Gita Steiner-Khamsi:  26:43
Yes, exactly. And this is what we now have in public education. And this is something that is also, it makes it interesting for the business to come in. They say the public sector should just give the basics and for everything else, the private sector can be contracted. And the next step is to say that for students that cannot afford these extra services, the government should give scholarships or vouchers or what have you.

Will Brehm:  27:17
Right. So how else do we need to learn how to count like a business? Like what does that mean for educational researchers going forward?

Gita Steiner-Khamsi:  27:32
There’s something I think we can learn positively. And the way we should be asking why is the private sector interesting for governments, I work in developing countries. So let me talk about developing countries. In developing countries, we have the situation where the donors all pull in different directions. Right now, for instance, I’m working in a curriculum reform project in Kyrgyzstan, funded by the Asian Development Bank. It really is a problem before that in Mongolia, I worked in Central Asia. It really is a problem that, first of all, many, many reforms that are donor funded that are high costs, they are not replicable. And the reason is because USAID, World Bank, Asian Development Bank, UNICEF, it could be anyone even Soros Foundation who I love and work a lot with. They are all, they have all their accountability systems. And they want to have successful projects well implemented, they pay a lot of money to international consultants to come to have like showcase projects, which even though well intended, it makes them not replicable. So what we end up having all these donor funded projects, including in curriculum reform are never scaled up. They’re just very nice pilot projects that end the moment the project ends. Business works differently, business works differently day. And then the other thing I wanted to say. So first of all, they are not scalable, because they’re too expensive. The second feature of donor funded projects are that they are not coherent. Because, you know, in one country, you have the World Bank, revising the textbooks and other donor focusing on teacher training, and another one yet on student assessment. So you end up with, and all of them should be coherent, because students are supposed to be tested on what the teachers were prepared to teach, and what the textbook say, but they are not. And everyone knows that working in developing countries. So businesses are different. They have like a monopoly, and they have, you know, they go to the government, like in Mongolia, they say, Cambridge Education, if you want us to build those bilingual education schools in Mongolia, you have to buy the whole package, you can’t just buy the test, you have to buy our teacher training, you have to buy our textbooks, you have to have our everything.

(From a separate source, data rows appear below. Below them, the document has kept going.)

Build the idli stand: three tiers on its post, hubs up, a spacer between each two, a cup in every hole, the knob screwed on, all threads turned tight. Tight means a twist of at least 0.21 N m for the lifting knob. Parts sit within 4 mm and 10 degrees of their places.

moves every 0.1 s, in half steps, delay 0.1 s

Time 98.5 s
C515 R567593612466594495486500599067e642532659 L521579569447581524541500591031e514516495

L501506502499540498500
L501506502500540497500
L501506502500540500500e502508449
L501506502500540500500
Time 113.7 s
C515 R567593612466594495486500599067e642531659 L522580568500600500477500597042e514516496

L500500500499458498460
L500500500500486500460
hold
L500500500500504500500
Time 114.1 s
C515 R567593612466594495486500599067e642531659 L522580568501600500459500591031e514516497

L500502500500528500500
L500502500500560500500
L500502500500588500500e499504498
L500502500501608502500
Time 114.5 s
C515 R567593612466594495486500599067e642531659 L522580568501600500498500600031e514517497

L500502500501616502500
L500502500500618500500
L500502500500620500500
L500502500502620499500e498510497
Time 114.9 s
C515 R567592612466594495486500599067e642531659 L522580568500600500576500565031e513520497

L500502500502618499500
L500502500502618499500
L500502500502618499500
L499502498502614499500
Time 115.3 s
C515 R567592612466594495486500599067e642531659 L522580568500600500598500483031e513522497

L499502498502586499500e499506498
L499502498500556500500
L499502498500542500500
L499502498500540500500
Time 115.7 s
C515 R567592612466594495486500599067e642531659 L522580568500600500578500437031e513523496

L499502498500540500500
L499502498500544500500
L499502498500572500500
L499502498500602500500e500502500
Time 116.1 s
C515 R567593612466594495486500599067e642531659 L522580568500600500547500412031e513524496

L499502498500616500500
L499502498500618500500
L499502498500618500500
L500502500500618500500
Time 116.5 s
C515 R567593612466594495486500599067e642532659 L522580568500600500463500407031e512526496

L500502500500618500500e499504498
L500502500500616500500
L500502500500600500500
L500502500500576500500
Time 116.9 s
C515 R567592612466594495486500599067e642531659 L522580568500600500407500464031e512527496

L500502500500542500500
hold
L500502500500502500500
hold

And that accounts for the coherence of the reform. And it is a totally different approach. So I think what we could learn from developing, in developing context, is we should just stop doing these very expensive pilot projects that are not scaled up. And I think there is some lesson to be learned, actually, from how businesses operate in developing countries, this whole idea of having low cost reform, they have it for a different motivation, but I think some things we could be learning or having more coherent reform where all the elements of a reform are in sync with each other.

Will Brehm:  31:09
Yeah, I mean, as a government, that would be quite attractive, if you have development partners, having all sorts of incoherence, and then a company coming in and saying, just go with us, and we will have it coherent from teacher training to assessment. And, you know, you don’t have to worry.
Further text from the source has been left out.